5
DEC2006
mail_to_news.rb
[Note: You need to know what the Gateway is before reading this article.]
There are two halves to the Ruby Gateway. One half runs as a qmail filter for an email address on the Ruby Talk mailing list. Every message sent to that address is piped through this filter with a shell script like:
ruby /path/to/gateway/bin/mail_to_news.rb /path/to/mail_to_news.log
The email is piped to the filter via the standard input and the code is expected to handle the message by posting it to comp.lang.ruby or choosing to ignore it. If the filter exits normally, qmail considers the matter handled. A non-zero exit code will cause the filter to be called with that same message again later.
The Code
Let's dive right into the source of this half of the Gateway:
GATEWAY_DIR = File.join(File.dirname(__FILE__), "..").freeze
$LOAD_PATH << File.join(GATEWAY_DIR, "config") << File.join(GATEWAY_DIR, "lib")
# ...
The code above just sets things up so this script can require
some other files in the project normally. Here are those require
s:
# ...
require "servers_config"
require "nntp"
require "net/smtp"
require "logger"
require "timeout"
# ...
The last three requires are standard Ruby libraries. The first two are not.
The servers_config.rb
file sets up a ServerConfig
Module
with information needed to connect to our email and Usenet hosts. I will not show this file, but the references should be obvious when see them.
The nntp.rb
is pretty much a vendored copy of the net-nntp library. I've made some minor changes for debugging output purposes, but the library functions the same.
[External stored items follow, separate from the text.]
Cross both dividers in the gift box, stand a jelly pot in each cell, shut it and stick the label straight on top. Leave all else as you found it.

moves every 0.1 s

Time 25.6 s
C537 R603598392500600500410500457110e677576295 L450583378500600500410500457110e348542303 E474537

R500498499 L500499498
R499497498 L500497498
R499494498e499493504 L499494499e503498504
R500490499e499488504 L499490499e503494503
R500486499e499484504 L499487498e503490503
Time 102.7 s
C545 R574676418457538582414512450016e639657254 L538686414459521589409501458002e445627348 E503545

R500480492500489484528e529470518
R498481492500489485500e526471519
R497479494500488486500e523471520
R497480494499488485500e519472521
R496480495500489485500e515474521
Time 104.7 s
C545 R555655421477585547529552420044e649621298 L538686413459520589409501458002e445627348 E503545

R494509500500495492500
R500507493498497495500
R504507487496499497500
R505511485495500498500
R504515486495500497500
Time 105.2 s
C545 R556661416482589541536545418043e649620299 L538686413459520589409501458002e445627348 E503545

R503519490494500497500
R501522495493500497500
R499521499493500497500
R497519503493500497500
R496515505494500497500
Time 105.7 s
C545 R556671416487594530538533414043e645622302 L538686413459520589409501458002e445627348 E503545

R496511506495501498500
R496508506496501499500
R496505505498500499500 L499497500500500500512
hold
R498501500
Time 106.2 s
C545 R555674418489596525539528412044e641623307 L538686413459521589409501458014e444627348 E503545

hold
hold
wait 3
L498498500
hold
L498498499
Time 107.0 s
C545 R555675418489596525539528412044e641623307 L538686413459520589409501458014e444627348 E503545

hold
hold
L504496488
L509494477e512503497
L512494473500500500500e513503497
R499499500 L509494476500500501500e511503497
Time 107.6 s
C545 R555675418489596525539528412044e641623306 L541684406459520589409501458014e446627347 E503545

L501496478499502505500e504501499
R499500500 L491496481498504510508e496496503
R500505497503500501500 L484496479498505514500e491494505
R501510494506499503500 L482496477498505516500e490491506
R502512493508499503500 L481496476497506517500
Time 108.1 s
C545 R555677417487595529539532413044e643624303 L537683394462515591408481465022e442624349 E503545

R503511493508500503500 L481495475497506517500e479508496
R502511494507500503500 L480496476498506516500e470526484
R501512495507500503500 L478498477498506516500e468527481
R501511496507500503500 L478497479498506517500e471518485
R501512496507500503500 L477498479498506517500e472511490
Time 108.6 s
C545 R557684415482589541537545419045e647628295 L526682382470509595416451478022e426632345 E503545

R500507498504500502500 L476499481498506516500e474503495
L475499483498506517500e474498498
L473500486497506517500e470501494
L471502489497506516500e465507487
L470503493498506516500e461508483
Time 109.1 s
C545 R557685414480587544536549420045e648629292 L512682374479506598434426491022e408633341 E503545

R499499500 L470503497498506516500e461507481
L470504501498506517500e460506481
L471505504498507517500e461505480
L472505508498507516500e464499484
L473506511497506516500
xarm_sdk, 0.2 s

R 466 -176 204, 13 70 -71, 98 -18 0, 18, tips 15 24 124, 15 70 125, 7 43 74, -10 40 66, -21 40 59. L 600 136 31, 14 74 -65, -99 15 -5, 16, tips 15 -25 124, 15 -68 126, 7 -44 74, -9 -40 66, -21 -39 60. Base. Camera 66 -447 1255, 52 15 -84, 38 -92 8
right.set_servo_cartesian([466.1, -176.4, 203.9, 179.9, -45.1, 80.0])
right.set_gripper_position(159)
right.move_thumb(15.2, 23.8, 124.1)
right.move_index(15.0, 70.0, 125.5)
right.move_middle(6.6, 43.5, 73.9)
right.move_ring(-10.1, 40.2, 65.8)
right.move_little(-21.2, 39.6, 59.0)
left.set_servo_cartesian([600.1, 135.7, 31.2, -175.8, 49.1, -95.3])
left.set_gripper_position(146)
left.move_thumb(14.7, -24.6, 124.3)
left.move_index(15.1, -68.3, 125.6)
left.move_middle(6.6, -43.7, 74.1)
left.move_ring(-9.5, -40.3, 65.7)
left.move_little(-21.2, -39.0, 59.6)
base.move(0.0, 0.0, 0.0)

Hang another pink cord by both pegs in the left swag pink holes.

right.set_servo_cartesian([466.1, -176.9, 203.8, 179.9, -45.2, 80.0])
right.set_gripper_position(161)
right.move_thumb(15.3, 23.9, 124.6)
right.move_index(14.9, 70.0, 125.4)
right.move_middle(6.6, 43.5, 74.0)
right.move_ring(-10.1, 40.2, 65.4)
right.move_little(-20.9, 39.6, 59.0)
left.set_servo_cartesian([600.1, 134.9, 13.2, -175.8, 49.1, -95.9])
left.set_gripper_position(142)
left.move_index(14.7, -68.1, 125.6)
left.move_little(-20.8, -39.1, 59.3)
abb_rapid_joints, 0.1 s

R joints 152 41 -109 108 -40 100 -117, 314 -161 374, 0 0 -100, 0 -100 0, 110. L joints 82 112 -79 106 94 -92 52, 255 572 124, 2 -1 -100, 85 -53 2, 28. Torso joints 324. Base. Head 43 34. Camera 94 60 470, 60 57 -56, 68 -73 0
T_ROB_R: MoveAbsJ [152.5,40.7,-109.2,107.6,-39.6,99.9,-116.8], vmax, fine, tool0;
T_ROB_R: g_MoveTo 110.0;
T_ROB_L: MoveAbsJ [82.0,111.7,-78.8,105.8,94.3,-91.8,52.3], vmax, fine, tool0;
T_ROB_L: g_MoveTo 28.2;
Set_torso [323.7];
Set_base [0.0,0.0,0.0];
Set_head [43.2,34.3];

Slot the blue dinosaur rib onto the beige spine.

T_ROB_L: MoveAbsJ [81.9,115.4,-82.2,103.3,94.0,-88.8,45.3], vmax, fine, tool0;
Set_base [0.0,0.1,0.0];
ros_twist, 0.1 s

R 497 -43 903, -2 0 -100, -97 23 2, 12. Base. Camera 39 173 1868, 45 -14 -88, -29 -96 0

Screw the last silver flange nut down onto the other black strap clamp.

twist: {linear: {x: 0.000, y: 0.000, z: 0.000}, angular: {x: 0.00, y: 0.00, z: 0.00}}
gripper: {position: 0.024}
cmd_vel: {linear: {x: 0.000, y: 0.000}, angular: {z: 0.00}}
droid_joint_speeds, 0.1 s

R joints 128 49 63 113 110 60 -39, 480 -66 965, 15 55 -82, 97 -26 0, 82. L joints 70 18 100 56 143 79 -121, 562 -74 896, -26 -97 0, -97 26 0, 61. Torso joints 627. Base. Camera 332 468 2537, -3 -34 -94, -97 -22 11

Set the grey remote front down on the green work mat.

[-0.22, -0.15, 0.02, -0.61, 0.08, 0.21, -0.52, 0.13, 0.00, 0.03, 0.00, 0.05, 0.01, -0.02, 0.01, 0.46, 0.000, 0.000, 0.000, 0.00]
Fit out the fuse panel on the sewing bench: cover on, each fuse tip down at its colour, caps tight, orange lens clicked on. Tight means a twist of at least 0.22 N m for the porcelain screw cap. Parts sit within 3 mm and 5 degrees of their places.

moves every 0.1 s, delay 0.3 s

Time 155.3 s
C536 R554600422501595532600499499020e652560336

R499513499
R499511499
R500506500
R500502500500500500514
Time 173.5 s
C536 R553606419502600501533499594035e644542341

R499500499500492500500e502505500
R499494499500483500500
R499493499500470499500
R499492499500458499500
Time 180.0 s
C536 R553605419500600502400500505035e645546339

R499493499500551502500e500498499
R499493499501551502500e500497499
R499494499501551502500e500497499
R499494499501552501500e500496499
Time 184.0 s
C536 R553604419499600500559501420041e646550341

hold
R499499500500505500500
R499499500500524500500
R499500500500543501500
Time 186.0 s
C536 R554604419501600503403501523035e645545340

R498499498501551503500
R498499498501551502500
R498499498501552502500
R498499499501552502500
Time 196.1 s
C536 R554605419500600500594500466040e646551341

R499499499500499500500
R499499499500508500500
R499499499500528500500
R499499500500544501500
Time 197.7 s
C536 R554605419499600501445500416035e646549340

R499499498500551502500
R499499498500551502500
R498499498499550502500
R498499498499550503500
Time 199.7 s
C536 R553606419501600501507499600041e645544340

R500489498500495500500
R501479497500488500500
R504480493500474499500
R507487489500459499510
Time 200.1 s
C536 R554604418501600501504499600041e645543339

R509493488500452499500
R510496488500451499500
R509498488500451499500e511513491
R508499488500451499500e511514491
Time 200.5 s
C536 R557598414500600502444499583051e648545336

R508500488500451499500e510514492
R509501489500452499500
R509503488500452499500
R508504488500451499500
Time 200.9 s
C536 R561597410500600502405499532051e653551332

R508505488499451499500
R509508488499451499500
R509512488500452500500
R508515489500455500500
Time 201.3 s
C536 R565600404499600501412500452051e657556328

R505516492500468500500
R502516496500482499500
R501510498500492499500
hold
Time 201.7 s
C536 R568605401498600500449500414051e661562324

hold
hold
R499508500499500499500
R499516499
We're now ready to initiate logging. Here's the code that starts that process:
# ...
# prepare log
log = Logger.new(ARGV.shift || $stdout)
log.datetime_format = "%Y-%m-%d %H:%M "
# ...
That just builds a Logger
object and cleans up the default date and time formatting.
Now it's time to start setting variables in preparation for the coming email parse:
# ...
# only allow certain headers through
VALID_HEADERS = %w[ From Subject References In-Reply-To Message-Id Content-Type
Content-Transfer-Encoding Date X-ML-Name X-Mail-Count
X-X-Sender ]
valid_headers_re = /^(?:#{VALID_HEADERS.join("|")}):/i
# ...
The Gateway passes through only a subset of the email headers for the Usenet post. The above is the list of those headers and the Regexp
that will locate them.
Now, there are two types of messages we do not wish to forward: spam and a message sent to Ruby Talk by the other half of the Gateway (causing an infinite loop of sending). The following code prepares flags for these conditions:
# ...
# message flags
spam = false
mirrored = false
# ...
The following code allocates variables to hold key header information parsed from the message:
# ...
# header data
msg_id = "unknown"
subject = "unknown"
from = "unknown"
reply_to = "unknown"
ref = "unknown"
head = <<END_RECEIVED # build received header, including loop flag
Newsgroups: #{ServersConfig::NEWSGROUP}
X-received-from: This message has been automatically forwarded from the
ruby-talk mailing list by a gateway at #{ServersConfig::NEWSGROUP}. If it is
SPAM, it did not originate at #{ServersConfig::NEWSGROUP}. Please report the
original sender, and not us. Thanks!
Please see http://hypermetrics.com/rubyhacker/clrFAQ.html#tag24 too.
X-rubymirror: yes
END_RECEIVED
# ...
Note that we get the headers started with an X-received-from
explaining our service and add the X-rubymirror
flag the other half of the Gateway will use to detect that this half of the Gateway sent this new post we are creating.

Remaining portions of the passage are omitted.